This week’s episode of Girls, “Video Games,” offers a closer look at the inner turmoil behind Jessa’s (Jemima Kirke) “cool” façade as the characters explored the notion of support systems and where they found theirs – whether from their family, their best friends, or nobody at all. Hannah (Lena Dunham) and Jessa venture out of Brooklyn to visit Jessa’s aloof and eccentric father (Ben Mendelsohn) in the country. When they arrive at his unkempt farmhouse, they are greeted by his girlfriend Petula (Rosanna Arquette), an offbeat woman whom Jessa detests. It becomes clear that everyone in the household knows about Jessa’s failed marriage, and her dad tells her that maybe it wasn’t meant to be since Johanssons are “not like other people.” Petula and Hannah spend time together to allow Jessa and her dad to be alone, and Petula asserts her belief that the whole world is a video game – and not in a metaphorical sense. Hannah, perturbed by this notion, soon meet Petula’s bizarre son Frank and can’t decide whether he is “attractive in a loserly way or just a loser.”
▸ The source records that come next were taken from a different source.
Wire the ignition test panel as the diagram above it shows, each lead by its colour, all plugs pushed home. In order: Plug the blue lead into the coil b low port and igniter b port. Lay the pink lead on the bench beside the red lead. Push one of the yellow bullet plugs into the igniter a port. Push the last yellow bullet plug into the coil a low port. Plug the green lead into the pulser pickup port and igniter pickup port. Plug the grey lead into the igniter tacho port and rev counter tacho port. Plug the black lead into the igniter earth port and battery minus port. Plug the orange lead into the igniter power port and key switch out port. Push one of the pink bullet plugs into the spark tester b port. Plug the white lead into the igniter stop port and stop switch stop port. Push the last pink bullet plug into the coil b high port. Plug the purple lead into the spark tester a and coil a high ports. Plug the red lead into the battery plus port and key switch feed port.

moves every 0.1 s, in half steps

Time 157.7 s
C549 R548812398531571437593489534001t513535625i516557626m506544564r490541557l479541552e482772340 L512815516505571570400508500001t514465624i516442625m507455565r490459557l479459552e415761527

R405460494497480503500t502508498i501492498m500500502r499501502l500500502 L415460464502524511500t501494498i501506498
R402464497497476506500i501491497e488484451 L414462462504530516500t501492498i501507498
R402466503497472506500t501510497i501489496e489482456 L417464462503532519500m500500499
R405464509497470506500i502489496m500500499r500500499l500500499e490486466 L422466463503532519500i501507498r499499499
Over a tense family dinner, Jessa and her father dredge up some of the past, and he tells her he made plans with Petula for that night despite having his daughter in town. As Jessa continually calls him out on, well, being a terrible father, he attempts to flip the blame back onto her.

Frank’s friend Tyler shows up, and with nothing else to do for the evening, Hannah and Jessa join the boys on an adolescent joyride through town. Hannah has incredibly awkward sex with Frank in the woods. She assumes that Jessa is doing the same with Tyler and is disgusted when she realizes that the goal of the evening was not to have a “sexcapade” after all, like she’d thought. Instead of hooking up with Tyler, Jessa vents to him over her losses and struggles.

That evening, Jessa is hurt over the way her visit has turned out. Hannah tries to offer support, but Jessa insists that she stop referring to their parents as if they are the same type of people. Hannah’s incredibly supportive, doting Midwestern parents are a far cry from what Jessa faces within her family.

The next day, in a great performance by Kirke, Jessa explodes at her father for treating her poorly and for being so unreliable. He again tries to redirect blame onto her and she breaks down, showing a much more vulnerable side of herself than usual.

Frank confronts Hannah and tells her he feels like she used him for sex, and then he alludes to what may or may not be a relationship he had with Tyler. When Jessa’s dad drops the girls off at the neighborhood store to pick up groceries, she announces that he won’t be coming back to pick them up because it’s “what he does,” and they walk the whole way back to his house.

When the girls are ready to head to the train station to return to the city, Hannah walks out of the bathroom to find no trace of Jessa in the room they share. Just like her father tends to do, Jessa has vanished, leaving nothing but a note. As Hannah waits for the train by herself, she calls her parents to thank them for supporting her and making her feel loved no matter what.

At the end of the day, no matter how their parents may behave, Hannah and Jessa realize that they still have each other to lean on. Or at least, Jessa has Hannah. Can Hannah rely on someone who would abandon her in the middle of the country? Something tells me that despite all the selfishness that surrounds their lives, Hannah and her friends would do anything for each other.